I nodded, not wanting to take my eyes from the image. “Yes.” The glamorous girl was there for a few more seconds, and then she changed. Now there I was again, this time wearing a sleek ponytail. I looked efficient, powerful. The image smiled and I saw that this version of me didn’t look at all tired. This version of me was probably never tired. She had too much energy.

Suddenly, the powerful girl changed. Withered. And there was an exhausted looking girl before me. And it changed again. The girl in the mirror now looked cruel, her eyes narrowed and menacing. Another image, this one worse. This time the reflection was no longer recognizable. A witch, malicious. I shrunk from the image.

The reflections began to change more quickly. Gaining speed. All me, all variations of me. Some lovely and sweet, some powerful, some glamorous, some evil, some exhausted, some cruel, some generous, some just normal. On and on and on until they were nothing but flashing colors, like the mermaid’s strange eyes. I dropped the mirror on the ground and looked back at the mermaid, horrified.

“What is that thing?” I whispered. “I hate it! Get it away from me.”

For the first time since I’d met her, the mermaid looked surprised. She took the mirror from the spot where I’d thrown it, her hand shaking. “But Winter, I thought this was what you wanted.”

“What I wanted?” I laughed. “Are you serious? That thing is a nightmare. It’s a horror movie. Please, destroy it. I never want to see it again.”

The mermaid shook her head. “But you will see it again.” She opened her hands and let the mirror sink below the surface of the water. I watched it disappear, relieved. “You see it every day. You think about it, every day. What you saw in that mirror, it consumes you. I just thought I was making it easier for you.”

“What are you talking about?  I’ve never seen that mirror before.”

“But yes you have!” She protested. “Not that mirror, but the one that exists in your mind. When you gaze into that mirror you see the way other people see you. Not yourself. That’s why it changes, because there are so many different people and so many different perceptions of you. You spend your life wondering and worrying how other people see you, you think about them every time you do anything, say anything, write anything. Especially write anything. Now, the wondering is gone. You’ll know for sure. It’s the mirror of other people’s eyes.”

I shook my head, the meaning of what she was saying sinking down on me. I thought about my life, the life I spend worrying constantly about other people’s perceptions of me. The images on that mirror, some glamorous, ridiculous. Some evil. I shuddered at those. None reality. None really me. I  would go crazy, staring into that twisted mirror. Did I really spend my whole day obsessing about other people’s thoughts?

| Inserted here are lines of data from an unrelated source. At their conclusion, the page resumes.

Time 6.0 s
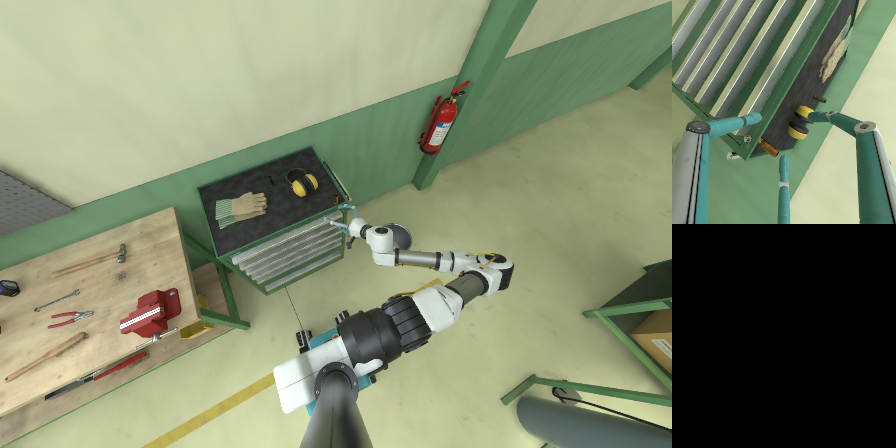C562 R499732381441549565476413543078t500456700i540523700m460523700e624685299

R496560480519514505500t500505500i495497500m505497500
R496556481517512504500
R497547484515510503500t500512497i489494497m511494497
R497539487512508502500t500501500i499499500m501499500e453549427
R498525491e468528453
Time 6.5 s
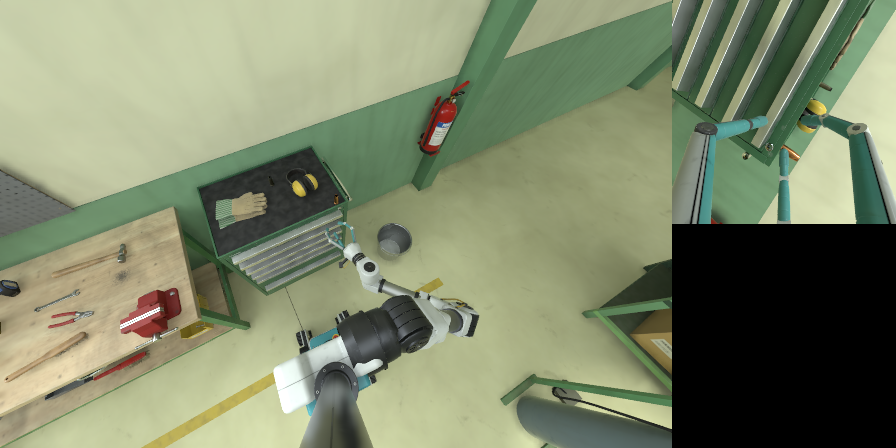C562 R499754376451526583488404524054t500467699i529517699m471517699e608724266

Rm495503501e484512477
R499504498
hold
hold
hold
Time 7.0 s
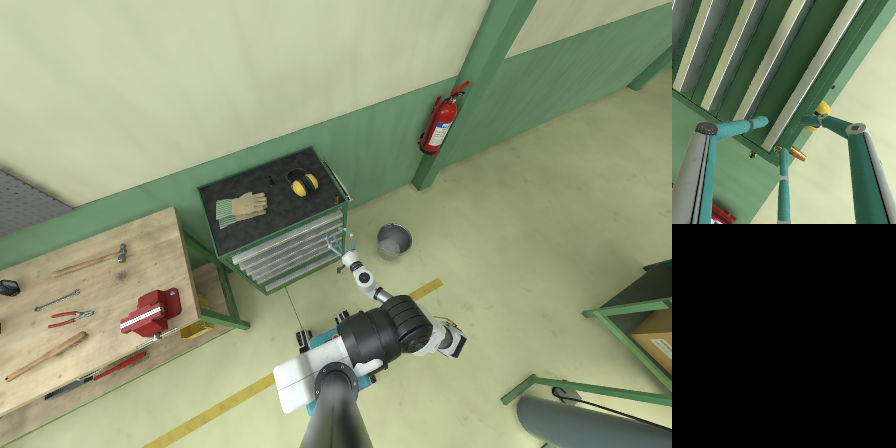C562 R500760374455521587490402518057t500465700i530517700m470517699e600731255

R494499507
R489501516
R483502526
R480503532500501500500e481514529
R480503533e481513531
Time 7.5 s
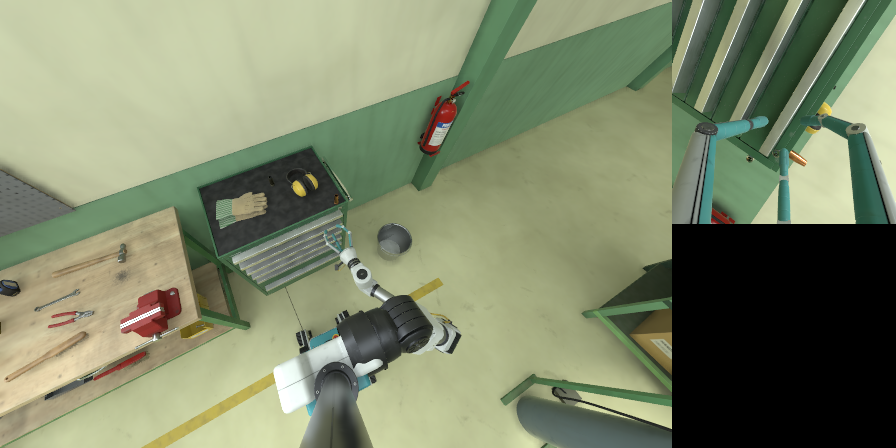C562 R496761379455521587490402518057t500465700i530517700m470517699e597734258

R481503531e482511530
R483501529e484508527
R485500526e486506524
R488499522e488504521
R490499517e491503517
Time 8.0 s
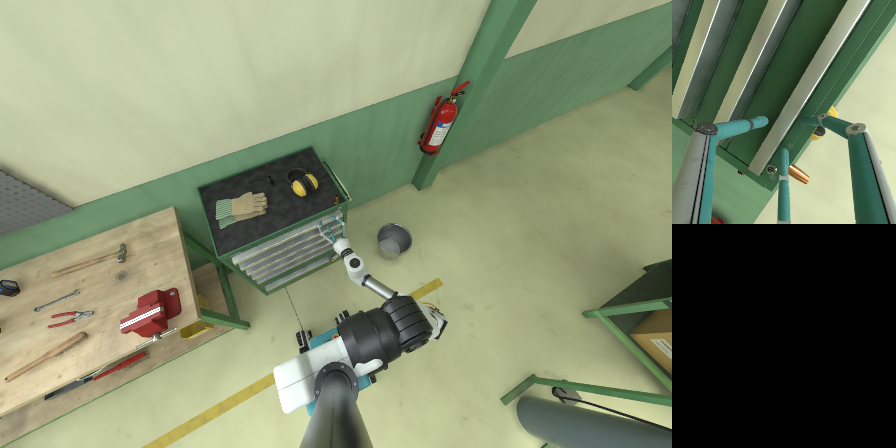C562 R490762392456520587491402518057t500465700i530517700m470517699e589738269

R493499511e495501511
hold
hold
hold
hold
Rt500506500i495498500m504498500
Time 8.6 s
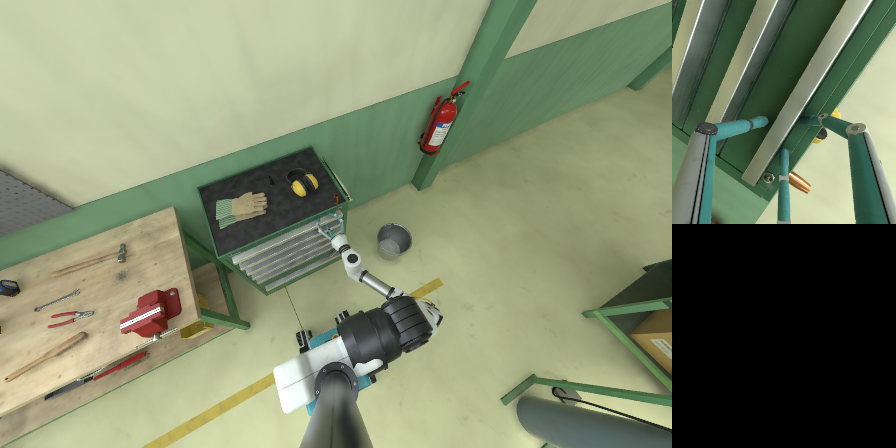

I looked down at the water, not knowing what to say in response. My reflection stared back. It was me. Just me. Me through my eyes. This was the only reflection of myself I wanted to see. It was in fact, right now, the only one that mattered to me. How I saw myself.

I stared at that water for a long time. At some point, the mermaid left. I felt sorry for her, sad that she’d been disappointed.  But I didn’t want her gift. When the sun finally dipped below the horizon, I stood up. I smiled at the girl in the water, and was happy to see that she smiled back. “Thank you.” I whispered. Then I turned and headed for home.